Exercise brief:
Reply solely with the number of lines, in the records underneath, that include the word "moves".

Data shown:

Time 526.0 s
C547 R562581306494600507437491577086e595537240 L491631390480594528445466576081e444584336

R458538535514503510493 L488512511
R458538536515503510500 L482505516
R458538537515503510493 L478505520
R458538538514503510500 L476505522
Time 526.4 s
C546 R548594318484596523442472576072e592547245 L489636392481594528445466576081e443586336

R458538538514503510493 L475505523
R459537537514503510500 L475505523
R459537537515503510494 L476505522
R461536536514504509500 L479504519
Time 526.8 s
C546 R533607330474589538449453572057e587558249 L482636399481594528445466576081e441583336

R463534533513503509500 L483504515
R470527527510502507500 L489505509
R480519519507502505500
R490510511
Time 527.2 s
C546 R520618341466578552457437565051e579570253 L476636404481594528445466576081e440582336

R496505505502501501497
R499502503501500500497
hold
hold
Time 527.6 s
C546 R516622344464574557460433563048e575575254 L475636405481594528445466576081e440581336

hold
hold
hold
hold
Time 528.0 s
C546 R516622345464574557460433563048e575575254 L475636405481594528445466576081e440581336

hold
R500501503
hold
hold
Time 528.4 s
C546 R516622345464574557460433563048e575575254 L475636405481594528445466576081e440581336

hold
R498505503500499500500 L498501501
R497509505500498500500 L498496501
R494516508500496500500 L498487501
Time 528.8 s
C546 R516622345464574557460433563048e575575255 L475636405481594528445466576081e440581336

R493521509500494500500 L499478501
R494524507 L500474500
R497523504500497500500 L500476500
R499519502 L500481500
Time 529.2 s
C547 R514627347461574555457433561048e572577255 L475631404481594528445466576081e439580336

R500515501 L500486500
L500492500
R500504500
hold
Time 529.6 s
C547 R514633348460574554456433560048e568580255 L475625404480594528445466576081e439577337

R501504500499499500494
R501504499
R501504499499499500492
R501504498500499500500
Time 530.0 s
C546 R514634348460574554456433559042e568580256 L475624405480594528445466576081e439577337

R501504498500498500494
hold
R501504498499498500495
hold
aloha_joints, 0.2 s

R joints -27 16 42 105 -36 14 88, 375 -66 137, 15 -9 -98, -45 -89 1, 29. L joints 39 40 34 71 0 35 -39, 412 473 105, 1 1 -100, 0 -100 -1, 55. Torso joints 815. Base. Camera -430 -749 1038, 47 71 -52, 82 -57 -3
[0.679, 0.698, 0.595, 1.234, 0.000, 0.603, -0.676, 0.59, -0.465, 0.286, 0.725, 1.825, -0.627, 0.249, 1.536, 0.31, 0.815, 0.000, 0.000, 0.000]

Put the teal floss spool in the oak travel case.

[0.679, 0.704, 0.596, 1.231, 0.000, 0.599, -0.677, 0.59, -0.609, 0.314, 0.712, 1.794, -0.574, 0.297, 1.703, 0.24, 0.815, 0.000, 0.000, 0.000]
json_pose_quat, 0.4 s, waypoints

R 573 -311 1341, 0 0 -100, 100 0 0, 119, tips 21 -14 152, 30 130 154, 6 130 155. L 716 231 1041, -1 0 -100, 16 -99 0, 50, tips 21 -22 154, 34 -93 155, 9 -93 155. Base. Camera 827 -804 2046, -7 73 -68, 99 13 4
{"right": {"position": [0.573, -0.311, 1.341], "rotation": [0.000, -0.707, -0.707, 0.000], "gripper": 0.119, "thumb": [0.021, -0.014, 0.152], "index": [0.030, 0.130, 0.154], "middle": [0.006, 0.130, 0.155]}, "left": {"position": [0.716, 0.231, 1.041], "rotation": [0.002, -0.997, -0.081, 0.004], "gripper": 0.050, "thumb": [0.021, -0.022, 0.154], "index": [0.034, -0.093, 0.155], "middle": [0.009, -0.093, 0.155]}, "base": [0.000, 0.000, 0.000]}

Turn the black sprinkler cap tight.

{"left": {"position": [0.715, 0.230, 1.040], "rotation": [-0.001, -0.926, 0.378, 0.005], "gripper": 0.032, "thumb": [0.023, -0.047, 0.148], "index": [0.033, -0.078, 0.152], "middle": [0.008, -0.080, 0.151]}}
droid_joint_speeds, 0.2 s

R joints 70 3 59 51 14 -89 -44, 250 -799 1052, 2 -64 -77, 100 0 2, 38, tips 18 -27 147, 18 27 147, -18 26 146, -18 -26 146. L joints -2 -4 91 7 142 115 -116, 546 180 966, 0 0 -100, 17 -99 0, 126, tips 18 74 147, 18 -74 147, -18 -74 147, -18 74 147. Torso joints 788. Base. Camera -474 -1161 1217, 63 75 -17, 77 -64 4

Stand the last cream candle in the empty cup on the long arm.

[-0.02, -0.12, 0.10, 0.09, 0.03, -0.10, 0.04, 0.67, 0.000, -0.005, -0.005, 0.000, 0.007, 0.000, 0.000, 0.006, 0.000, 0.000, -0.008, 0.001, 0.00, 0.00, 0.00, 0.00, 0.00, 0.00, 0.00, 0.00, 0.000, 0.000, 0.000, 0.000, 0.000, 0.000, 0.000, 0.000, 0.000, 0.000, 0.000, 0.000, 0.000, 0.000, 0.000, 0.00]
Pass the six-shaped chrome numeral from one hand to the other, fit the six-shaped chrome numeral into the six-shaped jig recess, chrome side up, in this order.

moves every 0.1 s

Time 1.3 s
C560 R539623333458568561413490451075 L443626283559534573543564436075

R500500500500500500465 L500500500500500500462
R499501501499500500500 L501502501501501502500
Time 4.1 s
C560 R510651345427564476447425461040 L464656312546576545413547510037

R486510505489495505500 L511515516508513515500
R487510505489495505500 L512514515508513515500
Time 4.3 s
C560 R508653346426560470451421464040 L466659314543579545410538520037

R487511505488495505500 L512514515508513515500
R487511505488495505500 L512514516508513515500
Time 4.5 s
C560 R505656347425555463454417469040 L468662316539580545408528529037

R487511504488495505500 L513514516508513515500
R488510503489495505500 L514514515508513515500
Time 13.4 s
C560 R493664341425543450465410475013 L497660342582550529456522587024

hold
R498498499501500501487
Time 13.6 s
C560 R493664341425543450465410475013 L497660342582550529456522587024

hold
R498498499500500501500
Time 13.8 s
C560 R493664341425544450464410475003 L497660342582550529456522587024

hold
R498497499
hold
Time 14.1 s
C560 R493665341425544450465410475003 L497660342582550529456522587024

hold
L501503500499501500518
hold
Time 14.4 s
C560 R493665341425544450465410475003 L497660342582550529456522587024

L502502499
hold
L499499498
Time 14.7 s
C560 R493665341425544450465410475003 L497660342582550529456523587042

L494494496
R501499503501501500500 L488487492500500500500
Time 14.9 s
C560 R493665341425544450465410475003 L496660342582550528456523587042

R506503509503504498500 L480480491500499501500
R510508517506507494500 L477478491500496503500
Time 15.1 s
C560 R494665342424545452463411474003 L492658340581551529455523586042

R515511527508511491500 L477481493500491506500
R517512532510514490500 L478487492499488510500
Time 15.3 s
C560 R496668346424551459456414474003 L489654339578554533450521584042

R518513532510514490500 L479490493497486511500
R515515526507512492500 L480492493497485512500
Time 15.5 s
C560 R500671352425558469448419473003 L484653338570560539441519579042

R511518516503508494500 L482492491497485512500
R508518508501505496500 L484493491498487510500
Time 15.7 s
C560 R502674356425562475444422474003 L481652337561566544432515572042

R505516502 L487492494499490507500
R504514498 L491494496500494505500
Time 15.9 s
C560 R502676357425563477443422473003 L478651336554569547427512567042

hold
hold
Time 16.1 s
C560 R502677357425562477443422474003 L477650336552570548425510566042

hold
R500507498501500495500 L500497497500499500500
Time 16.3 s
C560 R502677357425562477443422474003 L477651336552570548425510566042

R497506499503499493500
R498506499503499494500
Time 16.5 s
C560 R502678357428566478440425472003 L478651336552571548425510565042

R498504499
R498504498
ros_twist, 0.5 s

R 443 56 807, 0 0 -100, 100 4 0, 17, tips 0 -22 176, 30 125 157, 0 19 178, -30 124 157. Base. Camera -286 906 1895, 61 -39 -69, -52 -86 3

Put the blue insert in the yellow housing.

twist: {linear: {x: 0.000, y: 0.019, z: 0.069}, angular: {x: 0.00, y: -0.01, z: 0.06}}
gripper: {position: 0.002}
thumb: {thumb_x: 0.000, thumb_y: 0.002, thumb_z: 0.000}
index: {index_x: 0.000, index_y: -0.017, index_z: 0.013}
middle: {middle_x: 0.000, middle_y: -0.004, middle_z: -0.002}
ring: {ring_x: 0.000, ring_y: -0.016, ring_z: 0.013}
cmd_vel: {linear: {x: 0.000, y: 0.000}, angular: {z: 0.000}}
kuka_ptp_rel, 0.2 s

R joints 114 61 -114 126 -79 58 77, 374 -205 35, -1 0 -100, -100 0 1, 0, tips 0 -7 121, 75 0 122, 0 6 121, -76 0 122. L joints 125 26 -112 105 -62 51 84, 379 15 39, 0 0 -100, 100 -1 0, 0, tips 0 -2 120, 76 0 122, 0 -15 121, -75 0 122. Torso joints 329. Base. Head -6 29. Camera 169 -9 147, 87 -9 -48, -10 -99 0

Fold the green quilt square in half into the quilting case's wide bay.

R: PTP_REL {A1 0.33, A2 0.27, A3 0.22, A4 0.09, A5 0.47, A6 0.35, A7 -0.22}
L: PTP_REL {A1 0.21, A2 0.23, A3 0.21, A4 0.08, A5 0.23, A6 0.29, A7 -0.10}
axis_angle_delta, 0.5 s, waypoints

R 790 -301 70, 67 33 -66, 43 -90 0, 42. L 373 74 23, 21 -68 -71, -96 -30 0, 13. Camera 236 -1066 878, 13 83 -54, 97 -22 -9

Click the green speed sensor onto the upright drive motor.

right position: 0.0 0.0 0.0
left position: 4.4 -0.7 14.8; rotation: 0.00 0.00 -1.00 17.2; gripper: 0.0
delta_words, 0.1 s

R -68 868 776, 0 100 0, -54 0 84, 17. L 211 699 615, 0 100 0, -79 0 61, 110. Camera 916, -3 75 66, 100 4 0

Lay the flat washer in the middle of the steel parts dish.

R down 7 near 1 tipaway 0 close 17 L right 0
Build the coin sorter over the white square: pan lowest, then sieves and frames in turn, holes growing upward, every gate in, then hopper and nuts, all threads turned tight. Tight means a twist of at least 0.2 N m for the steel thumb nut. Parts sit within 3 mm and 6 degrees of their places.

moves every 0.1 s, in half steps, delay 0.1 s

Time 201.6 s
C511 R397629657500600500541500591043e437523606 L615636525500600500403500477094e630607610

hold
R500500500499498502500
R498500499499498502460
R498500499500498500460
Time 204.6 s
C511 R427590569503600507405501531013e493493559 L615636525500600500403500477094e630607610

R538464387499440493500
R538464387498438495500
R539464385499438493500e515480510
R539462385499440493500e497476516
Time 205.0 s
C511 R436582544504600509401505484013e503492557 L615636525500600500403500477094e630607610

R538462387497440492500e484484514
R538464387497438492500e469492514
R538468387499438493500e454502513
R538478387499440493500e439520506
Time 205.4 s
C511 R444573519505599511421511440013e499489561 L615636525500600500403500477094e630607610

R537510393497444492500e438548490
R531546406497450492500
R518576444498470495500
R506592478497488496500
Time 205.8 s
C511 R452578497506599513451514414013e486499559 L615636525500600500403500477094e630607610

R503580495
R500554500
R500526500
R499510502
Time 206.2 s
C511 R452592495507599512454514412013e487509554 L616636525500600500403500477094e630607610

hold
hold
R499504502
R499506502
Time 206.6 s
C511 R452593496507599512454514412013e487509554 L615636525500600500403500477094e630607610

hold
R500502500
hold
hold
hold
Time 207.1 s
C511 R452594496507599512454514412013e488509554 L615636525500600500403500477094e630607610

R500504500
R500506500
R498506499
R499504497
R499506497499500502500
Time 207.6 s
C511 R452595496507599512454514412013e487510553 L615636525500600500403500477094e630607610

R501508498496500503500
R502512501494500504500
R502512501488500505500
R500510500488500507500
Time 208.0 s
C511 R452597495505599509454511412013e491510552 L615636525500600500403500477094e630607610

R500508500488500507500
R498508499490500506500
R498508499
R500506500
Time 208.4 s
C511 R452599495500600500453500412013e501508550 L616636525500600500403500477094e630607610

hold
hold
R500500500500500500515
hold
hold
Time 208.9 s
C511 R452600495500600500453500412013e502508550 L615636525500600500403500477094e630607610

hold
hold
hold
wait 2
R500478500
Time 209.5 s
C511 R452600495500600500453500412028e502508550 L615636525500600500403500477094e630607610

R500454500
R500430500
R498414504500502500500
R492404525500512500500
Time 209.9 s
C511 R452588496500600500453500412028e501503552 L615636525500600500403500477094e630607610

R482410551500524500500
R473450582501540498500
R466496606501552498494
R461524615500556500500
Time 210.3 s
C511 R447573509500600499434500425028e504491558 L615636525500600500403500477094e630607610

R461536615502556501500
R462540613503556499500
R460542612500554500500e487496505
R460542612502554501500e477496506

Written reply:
2